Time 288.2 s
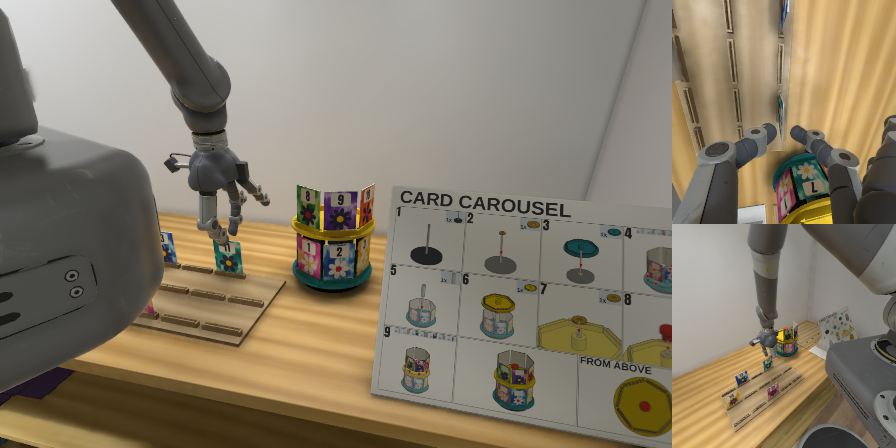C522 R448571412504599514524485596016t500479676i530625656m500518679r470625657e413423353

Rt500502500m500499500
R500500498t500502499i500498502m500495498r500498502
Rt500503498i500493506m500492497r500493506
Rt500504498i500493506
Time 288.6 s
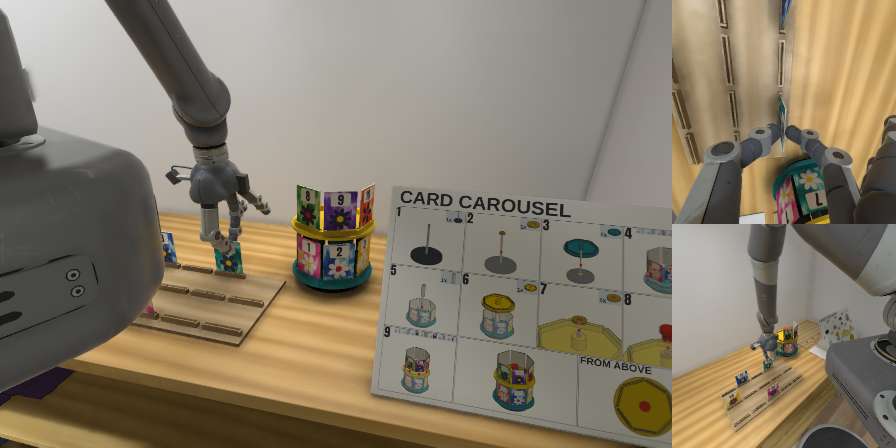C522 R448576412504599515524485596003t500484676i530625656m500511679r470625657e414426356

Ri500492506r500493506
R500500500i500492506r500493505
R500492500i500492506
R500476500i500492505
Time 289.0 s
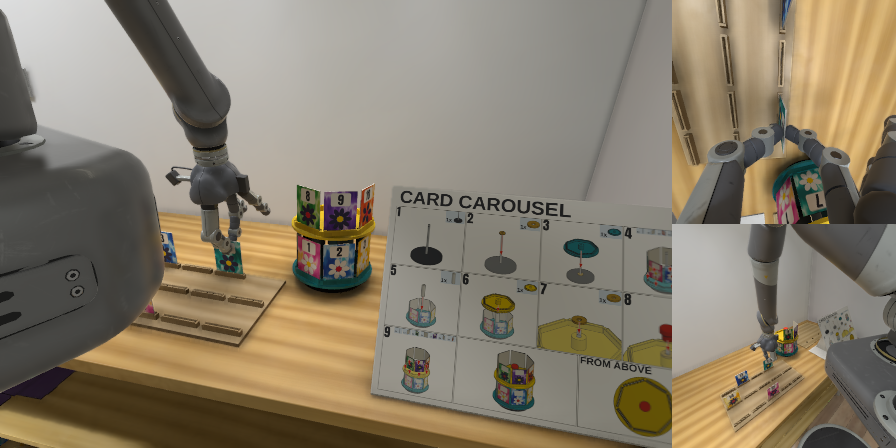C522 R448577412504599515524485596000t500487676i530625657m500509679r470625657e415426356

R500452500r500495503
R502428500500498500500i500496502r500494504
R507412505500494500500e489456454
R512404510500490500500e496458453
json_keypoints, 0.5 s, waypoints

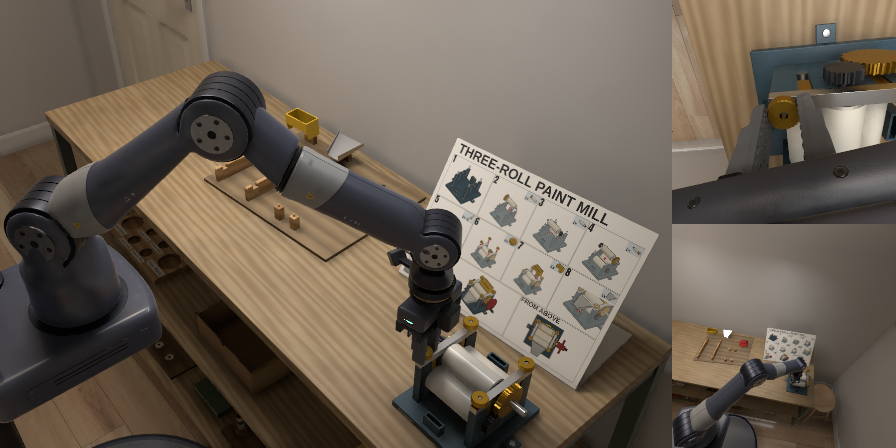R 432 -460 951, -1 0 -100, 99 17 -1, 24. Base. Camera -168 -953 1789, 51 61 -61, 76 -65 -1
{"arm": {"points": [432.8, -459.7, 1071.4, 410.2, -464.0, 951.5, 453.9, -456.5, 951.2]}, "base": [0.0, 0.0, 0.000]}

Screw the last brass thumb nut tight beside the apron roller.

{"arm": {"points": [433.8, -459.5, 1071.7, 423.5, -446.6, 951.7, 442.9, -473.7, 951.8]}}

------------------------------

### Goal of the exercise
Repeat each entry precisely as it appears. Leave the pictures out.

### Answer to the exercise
Time 288.2 s
C522 R448571412504599514524485596016t500479676i530625656m500518679r470625657e413423353

Rt500502500m500499500
R500500498t500502499i500498502m500495498r500498502
Rt500503498i500493506m500492497r500493506
Rt500504498i500493506
Time 288.6 s
C522 R448576412504599515524485596003t500484676i530625656m500511679r470625657e414426356

Ri500492506r500493506
R500500500i500492506r500493505
R500492500i500492506
R500476500i500492505
Time 289.0 s
C522 R448577412504599515524485596000t500487676i530625657m500509679r470625657e415426356

R500452500r500495503
R502428500500498500500i500496502r500494504
R507412505500494500500e489456454
R512404510500490500500e496458453
json_keypoints, 0.5 s, waypoints

R 432 -460 951, -1 0 -100, 99 17 -1, 24. Base. Camera -168 -953 1789, 51 61 -61, 76 -65 -1
{"arm": {"points": [432.8, -459.7, 1071.4, 410.2, -464.0, 951.5, 453.9, -456.5, 951.2]}, "base": [0.0, 0.0, 0.000]}

Screw the last brass thumb nut tight beside the apron roller.

{"arm": {"points": [433.8, -459.5, 1071.7, 423.5, -446.6, 951.7, 442.9, -473.7, 951.8]}}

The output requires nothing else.